Es war mir ein Anliegen, nochmal diese Diskussion ins Spiel zu werfen...denn eins ist klar...egal ob große oder kleine Hunde, sie haben unsere Liebe.
Es wird hier immer so differenziert: Kleine Hunde sind Schoßhunde, werden verwöhnt und gehören auf den Arm und werden beschützt.
Große Hunde sind da und bellen und sind bedrohlich und schlafen im Zwinger!
Mit nichten.....unser großer Hund schläft in meinem Bett, ist verschmust ohne Ende, liegt auf der Couch und will den ganzen Tag gestreichelt werden. Da er gar nicht weiß, wie groß er ist, verwechselt er sich manchmal mit einem sogenannten Schoßhündchen und kommt mal kurz kuscheln, auf dem Schoß, und schleckt das ganze Gesicht ab..in Augenhöhe!
Hätte ich eine Reisetasche, die groß genug wäre, unser Kalb zu transportieren, würde er es lieben, überall dabei zu sein.und würde mich von der Seite angrinsen.
Wenn es kalt wird, liebt es mein Hund zum Beispiel unter die Decke zu kuscheln und er hätte auch nichts gegen ein gestricktes Leibchen.
Es geht nicht um die Differenzierung sondern um die Gemeinsamkeiten. Hunde sind Hunde und basta.
Ein schlecht erzogener Hund ist übel, egal ob klein oder groß!Man darf die Tiere einfach nicht unterschätzen.
Eigentlich beginnt doch da der Fehler, wo man einen Yorki unbefangen auf den Postboten losgehen lässt, und gar nicht kapiert, dass dieses Tier auch ne Dogge sein könnte.
Ein Hund ist ein Hund und hat, egal ob Dogge oder Mops ,das selbe Sozialverhalten.
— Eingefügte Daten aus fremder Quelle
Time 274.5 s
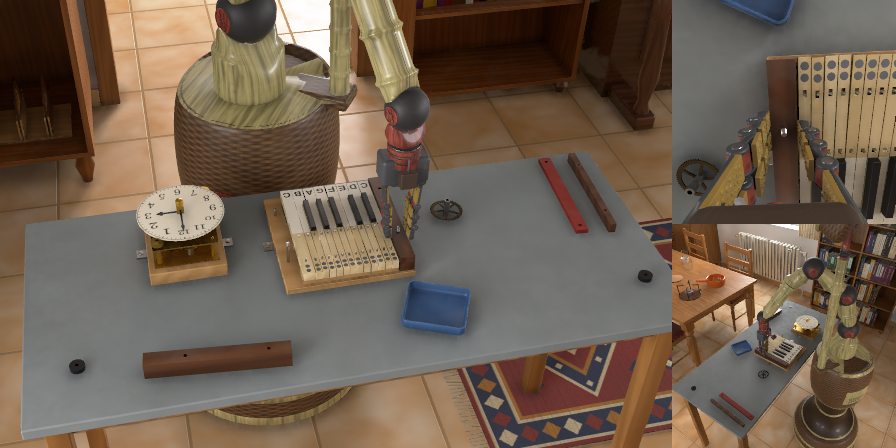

Was mich immer gestört hat, es wurden immer kleiner Hunderassen propagiert wurden, aber es wurde nicht vermittelt, dass in diesen kleinen Herzen der Mut einer Dogge schläft oder auch die Agressivität eines Kampfhundes.Sie werden nicht ernst genommen..obwohl ich mich von einem Jack-Russel bitte nicht beissen lassen wollte.
Ich unterschätze keinen Hund, egal ob groß oder klein, aber leider scheint sich im Moment die Überzeugung breitgemacht zu haben, dass man kleine Hunde leichter händeln kann.
Ein Hund ist ein Hund, egal ob groß oder klein und jeder sollte eine Welpenschule besuchen, Kontakt mit anderen Hunden haben und Grenzen kennen.